Creating an array of match types seems confusing, particularly in cases where things like the fix info could be different in the matched records. Doesn't the match logic first do directs, then indirect matching? That seems like a natural place to prune duplicate indirect matches since those are by definition less accurate to the package being matched (e.g. the fix version may not even be something that the actual package can be upgraded to).
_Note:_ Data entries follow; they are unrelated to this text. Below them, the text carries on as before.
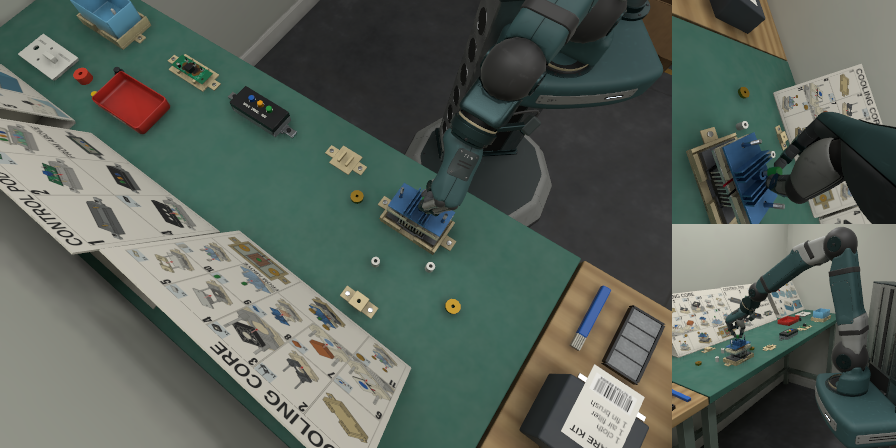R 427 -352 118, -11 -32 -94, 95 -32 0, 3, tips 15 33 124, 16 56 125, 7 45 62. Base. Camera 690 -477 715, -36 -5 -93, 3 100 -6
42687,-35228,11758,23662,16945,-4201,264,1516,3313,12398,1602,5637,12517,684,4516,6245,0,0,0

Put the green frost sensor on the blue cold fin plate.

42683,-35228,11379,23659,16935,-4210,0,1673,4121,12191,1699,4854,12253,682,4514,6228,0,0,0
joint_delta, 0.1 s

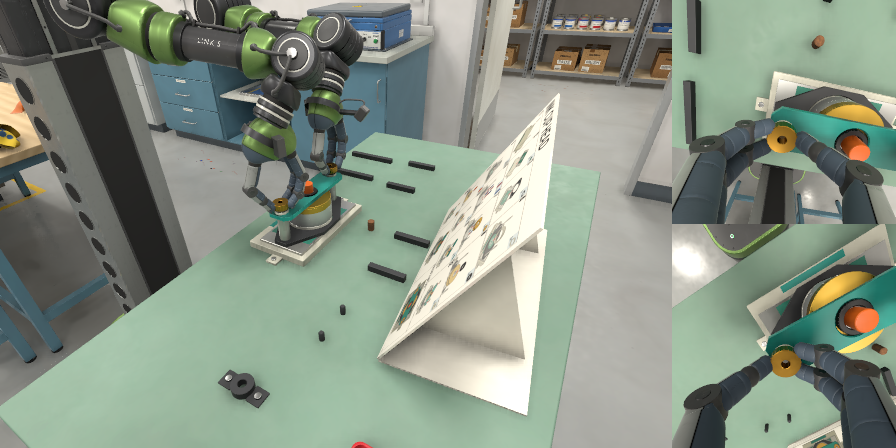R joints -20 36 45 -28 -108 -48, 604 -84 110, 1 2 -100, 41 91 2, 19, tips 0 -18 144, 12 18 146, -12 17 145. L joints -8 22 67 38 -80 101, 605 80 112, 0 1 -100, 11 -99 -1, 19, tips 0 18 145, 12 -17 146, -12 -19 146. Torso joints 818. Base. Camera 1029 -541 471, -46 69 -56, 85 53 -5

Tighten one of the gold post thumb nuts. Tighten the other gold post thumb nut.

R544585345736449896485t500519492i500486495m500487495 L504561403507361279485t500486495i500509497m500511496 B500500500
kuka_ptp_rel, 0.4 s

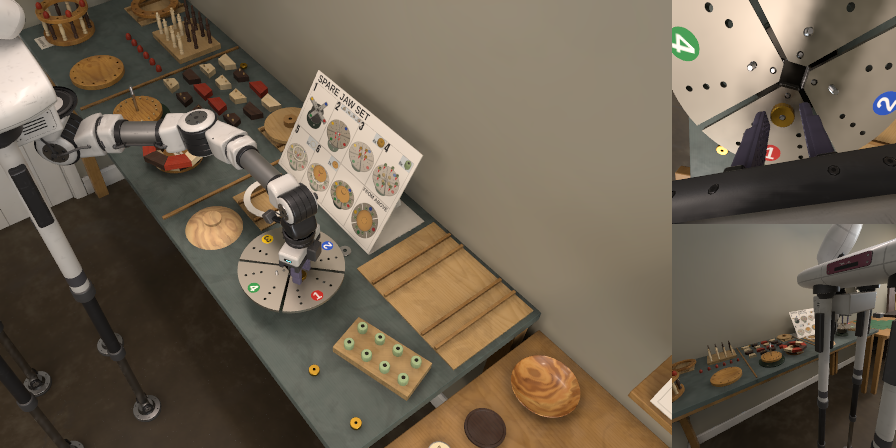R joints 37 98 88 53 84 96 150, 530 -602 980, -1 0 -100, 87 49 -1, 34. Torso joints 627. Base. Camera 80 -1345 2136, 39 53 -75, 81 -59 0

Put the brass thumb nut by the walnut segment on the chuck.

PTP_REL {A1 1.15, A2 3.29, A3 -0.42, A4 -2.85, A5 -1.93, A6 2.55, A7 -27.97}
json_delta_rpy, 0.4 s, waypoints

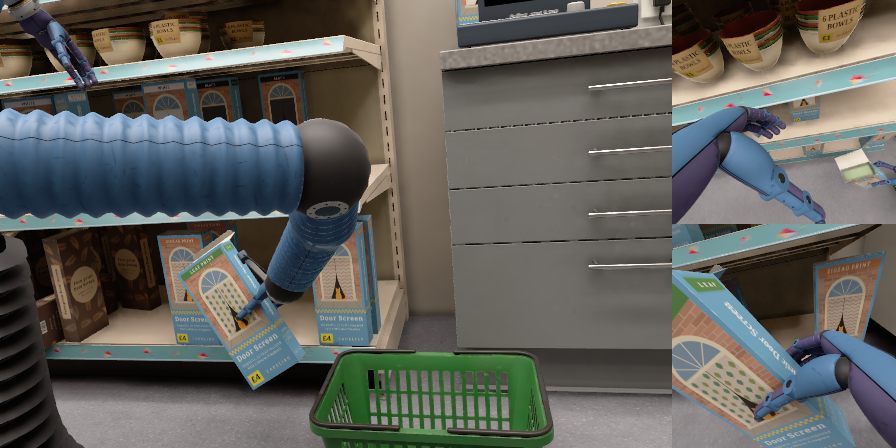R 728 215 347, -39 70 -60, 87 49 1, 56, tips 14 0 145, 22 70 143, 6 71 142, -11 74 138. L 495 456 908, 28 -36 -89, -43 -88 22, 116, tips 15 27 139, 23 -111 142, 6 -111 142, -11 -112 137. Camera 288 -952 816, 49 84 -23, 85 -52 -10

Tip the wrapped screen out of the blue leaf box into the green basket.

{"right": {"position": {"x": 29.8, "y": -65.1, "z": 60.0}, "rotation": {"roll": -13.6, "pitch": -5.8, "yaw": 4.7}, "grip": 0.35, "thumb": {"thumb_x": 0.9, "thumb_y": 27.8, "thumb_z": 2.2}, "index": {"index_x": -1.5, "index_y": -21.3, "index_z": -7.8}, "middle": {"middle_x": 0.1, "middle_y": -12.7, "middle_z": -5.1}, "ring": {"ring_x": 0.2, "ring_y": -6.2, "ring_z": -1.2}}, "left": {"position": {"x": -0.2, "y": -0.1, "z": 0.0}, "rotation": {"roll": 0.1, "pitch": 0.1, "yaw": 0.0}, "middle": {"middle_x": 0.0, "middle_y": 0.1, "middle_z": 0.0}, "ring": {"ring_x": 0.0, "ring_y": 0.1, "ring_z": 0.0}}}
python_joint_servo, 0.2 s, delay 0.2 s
I understand that there are likely some strange corner cases around multiple-fixes for the same CVE over time, but most OS vendors don't publish vuln records only for a source package if the binary packages haven't been rebuilt on that yet, so I think those kinds of cases are likely to be very rare.
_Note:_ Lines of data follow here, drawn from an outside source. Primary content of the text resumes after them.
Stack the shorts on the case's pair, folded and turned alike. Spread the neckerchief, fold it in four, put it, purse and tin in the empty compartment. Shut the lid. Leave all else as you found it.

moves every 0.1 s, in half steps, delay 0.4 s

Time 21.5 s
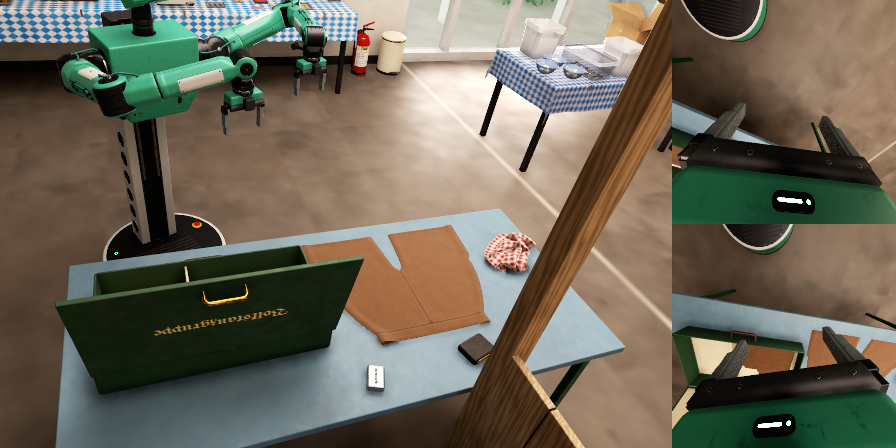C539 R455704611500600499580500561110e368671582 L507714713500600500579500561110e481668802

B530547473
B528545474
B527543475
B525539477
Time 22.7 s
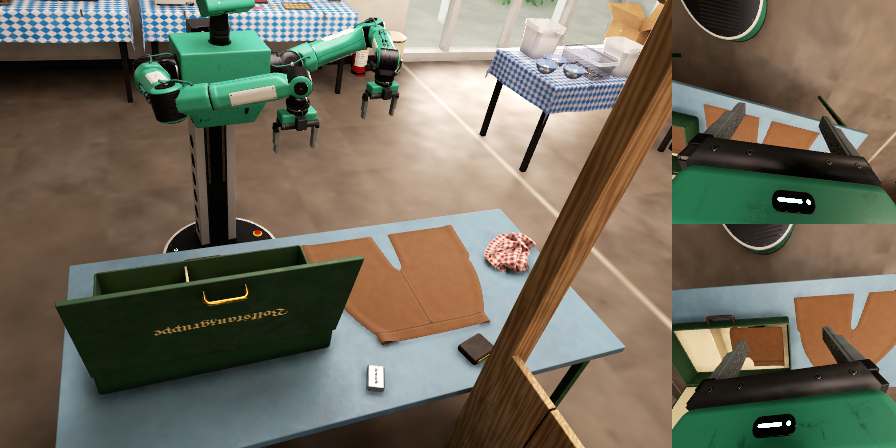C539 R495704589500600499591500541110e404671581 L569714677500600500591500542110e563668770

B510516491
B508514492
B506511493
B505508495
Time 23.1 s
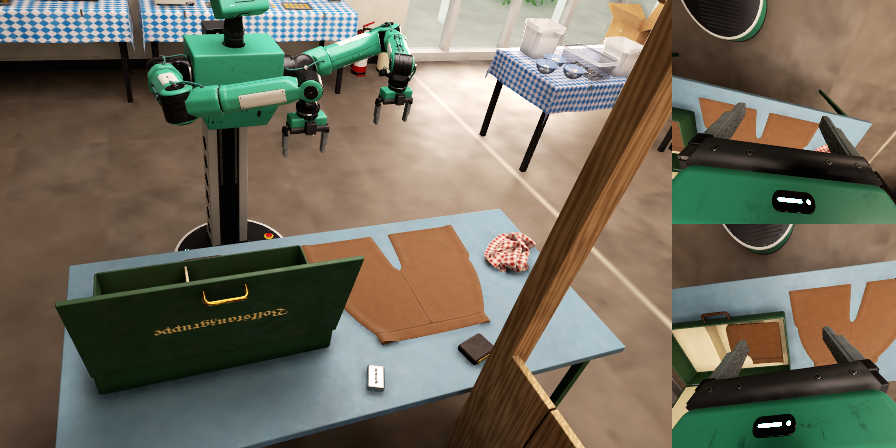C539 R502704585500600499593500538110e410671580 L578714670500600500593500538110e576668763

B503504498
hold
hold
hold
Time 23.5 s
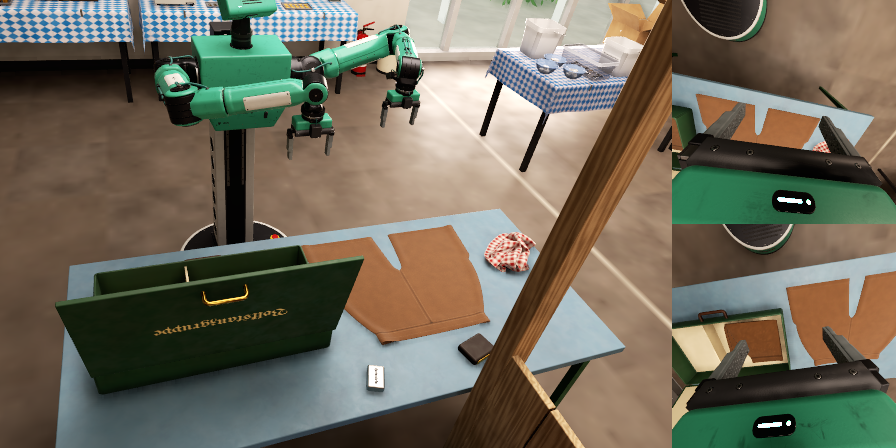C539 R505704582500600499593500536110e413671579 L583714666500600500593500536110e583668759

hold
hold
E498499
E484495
westonsteimel commented 3 weeks ago

Oh, we also need to do the filtering based off of direct match prior to filtering out matches based on affected version constraint otherwise you'd end up with cases where a package may appear vulnerable to the indirect match version range but was not vulnerable to the direct match range

wagoodman commented 3 weeks ago

Creating an array of match types seems confusing...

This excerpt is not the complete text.